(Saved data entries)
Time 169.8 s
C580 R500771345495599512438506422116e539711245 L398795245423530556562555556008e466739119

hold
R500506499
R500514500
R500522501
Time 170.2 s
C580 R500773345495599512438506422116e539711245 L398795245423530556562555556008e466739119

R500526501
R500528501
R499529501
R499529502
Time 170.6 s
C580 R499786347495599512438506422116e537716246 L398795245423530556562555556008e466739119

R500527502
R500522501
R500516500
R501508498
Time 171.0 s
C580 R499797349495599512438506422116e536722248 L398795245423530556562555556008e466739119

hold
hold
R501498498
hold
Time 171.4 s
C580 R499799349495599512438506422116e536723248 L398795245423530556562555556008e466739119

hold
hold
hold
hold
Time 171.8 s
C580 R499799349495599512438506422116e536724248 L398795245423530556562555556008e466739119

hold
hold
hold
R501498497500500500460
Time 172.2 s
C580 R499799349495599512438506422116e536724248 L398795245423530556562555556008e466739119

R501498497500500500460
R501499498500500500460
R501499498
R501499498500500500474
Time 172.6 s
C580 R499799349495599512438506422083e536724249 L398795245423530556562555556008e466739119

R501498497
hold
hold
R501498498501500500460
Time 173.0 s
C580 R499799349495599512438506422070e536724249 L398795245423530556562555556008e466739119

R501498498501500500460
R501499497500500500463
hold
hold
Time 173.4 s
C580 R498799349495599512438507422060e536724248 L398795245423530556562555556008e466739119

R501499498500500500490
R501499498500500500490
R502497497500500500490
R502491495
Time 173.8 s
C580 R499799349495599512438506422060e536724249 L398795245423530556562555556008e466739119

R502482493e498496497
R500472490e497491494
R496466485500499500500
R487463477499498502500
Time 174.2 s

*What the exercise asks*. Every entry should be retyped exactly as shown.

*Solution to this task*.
Time 169.8 s
C580 R500771345495599512438506422116e539711245 L398795245423530556562555556008e466739119

hold
R500506499
R500514500
R500522501
Time 170.2 s
C580 R500773345495599512438506422116e539711245 L398795245423530556562555556008e466739119

R500526501
R500528501
R499529501
R499529502
Time 170.6 s
C580 R499786347495599512438506422116e537716246 L398795245423530556562555556008e466739119

R500527502
R500522501
R500516500
R501508498
Time 171.0 s
C580 R499797349495599512438506422116e536722248 L398795245423530556562555556008e466739119

hold
hold
R501498498
hold
Time 171.4 s
C580 R499799349495599512438506422116e536723248 L398795245423530556562555556008e466739119

hold
hold
hold
hold
Time 171.8 s
C580 R499799349495599512438506422116e536724248 L398795245423530556562555556008e466739119

hold
hold
hold
R501498497500500500460
Time 172.2 s
C580 R499799349495599512438506422116e536724248 L398795245423530556562555556008e466739119

R501498497500500500460
R501499498500500500460
R501499498
R501499498500500500474
Time 172.6 s
C580 R499799349495599512438506422083e536724249 L398795245423530556562555556008e466739119

R501498497
hold
hold
R501498498501500500460
Time 173.0 s
C580 R499799349495599512438506422070e536724249 L398795245423530556562555556008e466739119

R501498498501500500460
R501499497500500500463
hold
hold
Time 173.4 s
C580 R498799349495599512438507422060e536724248 L398795245423530556562555556008e466739119

R501499498500500500490
R501499498500500500490
R502497497500500500490
R502491495
Time 173.8 s
C580 R499799349495599512438506422060e536724249 L398795245423530556562555556008e466739119

R502482493e498496497
R500472490e497491494
R496466485500499500500
R487463477499498502500
Time 174.2 s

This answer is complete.